How do you establish the source of truth behind GEO fixes?

Use the knowledge base as the verified fact layer behind diagnosis and remediation. The point is not just storage. The point is to make sure every FAQ, comparison page, and remediation fix is grounded in verified facts instead of recycled AI mistakes.

What agencies can prove with this module

  • Surface source gaps, entity ambiguity, competitor confusion, and missing proof from the brand knowledge graph.

  • Translate graph findings into agency work: public facts, proof pages, source building, schema, and content updates.

  • Prioritize actions that improve both AI understanding and traditional SEO stature.

  • Keep diagnostics inside the product while giving agencies client-ready remediation language.

Persona + market location + prompt language in one AI audit layer

Use this as the feature your strategist can take into a client conversation. A generic AI visibility score is too blunt for retained agency work. VectorGap shows how model perception changes by buyer persona, market, and prompt language, then turns the difference into localized proof, page, and retest work.

Persona-specific prompts

Test how executives, buyers, teams, journalists, analysts, and local prospects ask the same market question differently.

Market-local visibility

Separate Belgium, France, UK, US, or city-level AI perception instead of averaging every client into one global answer.

Prompting language control

Compare English, French, Dutch, German, Spanish, and other prompt languages to catch visibility gaps hidden by English-only audits.

Local AI market narrative

Help clients understand not just if they are visible, but how AI describes them to each local buyer segment.

How this feature fits into agency delivery

Every feature follows the same agency delivery loop: diagnose the AI-market signal, explain the gap, prioritize the fix, and give the client proof they can understand after the retest.

01

Choose the client target

Set the buyer persona, market, language, prompt family, and competitor set before the audit runs. The point is to match the client conversation, not create a generic score.

02

Read the signal in context

Review provider-level evidence, competitor position, citations, public proof, and source gaps for that exact target.

03

Convert the gap into agency work

Package the diagnosis into content, source, entity, technical, and proof actions the client can approve.

04

Re-test and retain

Run the same target again after fixes ship so the agency can show movement in the market and buyer context that originally mattered.

Targeting layer

Market + persona + language

Agency output

Client-safe action plan

Retention loop

Repeatable target history

What should an agency extract from this feature?

A feature page should make the buyer decision extractable: what the module proves, what context matters, and what action the agency should sell after the signal appears.

Buyer question
What AI can extract
Agency action

What does this module help an agency prove?

The page exposes the module role, target context, proof outputs, workflow steps, and the baseline-audit path instead of a generic feature claim.

Use the module to explain the client gap, then connect the finding to a scoped remediation mission the client can approve.

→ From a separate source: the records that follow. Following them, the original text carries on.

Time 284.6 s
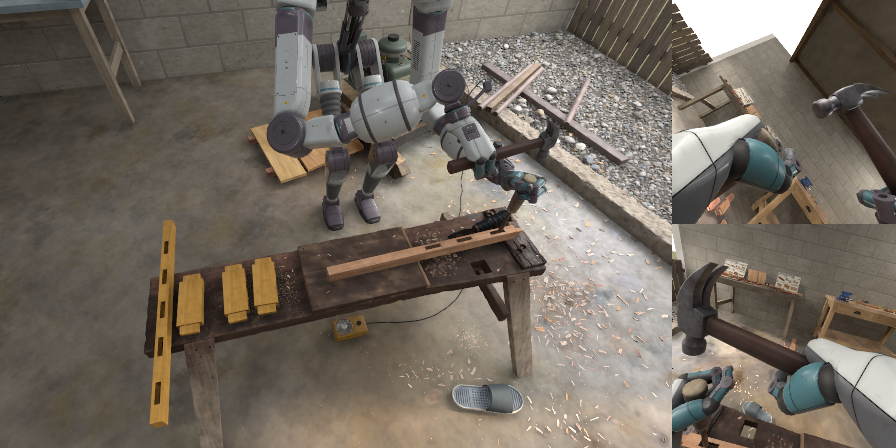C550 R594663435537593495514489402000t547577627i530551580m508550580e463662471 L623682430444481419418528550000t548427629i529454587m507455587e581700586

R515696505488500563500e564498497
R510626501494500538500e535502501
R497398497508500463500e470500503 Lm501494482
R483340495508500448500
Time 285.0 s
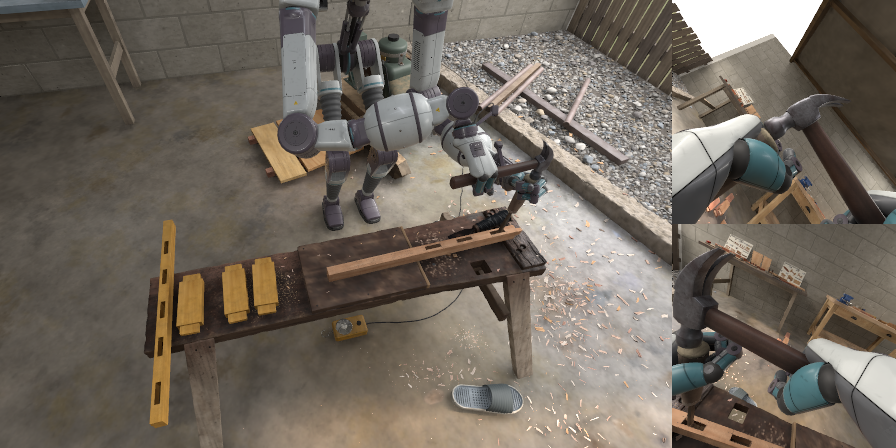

Which context should be preserved before the audit runs?

AI can extract that VectorGap keeps buyer persona, market, prompt language, competitor set, provider answer, and evidence context together.

Set the same market, language, persona, industry, and competitor frame before comparing providers or exporting a report.

How does the feature become recurring client work?

The page connects diagnosis, source/proof fixes, Mission Control work, same-target retests, and client-visible reporting.

Package the first fix sprint, attach expected evidence, retest the same target after shipping, and report movement with excerpts the client can inspect.

What the client understands after this audit

A stronger client diagnosis

The client sees the exact AI-answer context where they lose preference, perception, or share instead of arguing over a generic visibility number.

A cleaner remediation offer

The agency can scope fix sprints around source strength, public facts, content structure, entity clarity, and proof pages.

A measurable retainer story

Follow-up audits show whether shipped fixes improved the same target that exposed the original gap.

Turn this into client-visible GEO work

The fastest buying path is proof the client can approve: show the AI-market gap, inspect the prompts and competitors behind it, scope the remediation work, and retest the same target after your team ships.

How agencies should use this feature

Is this feature a standalone dashboard or part of a delivery workflow?

It is part of the VectorGap delivery loop: diagnose an AI-answer gap, explain the evidence behind it, create remediation work, retest the same target, and export client-ready proof.

Can agencies use this for localized client work?

Yes. The feature detail pages emphasize market, language, persona, and competitor context because agencies need to sell work around the exact buyer segment where the client is losing visibility or preference.

What should the agency show the client after using this feature?

Show the AI-answer evidence, the source or entity gap, the remediation mission, and the retest result. The client should understand what changed and why the next action matters.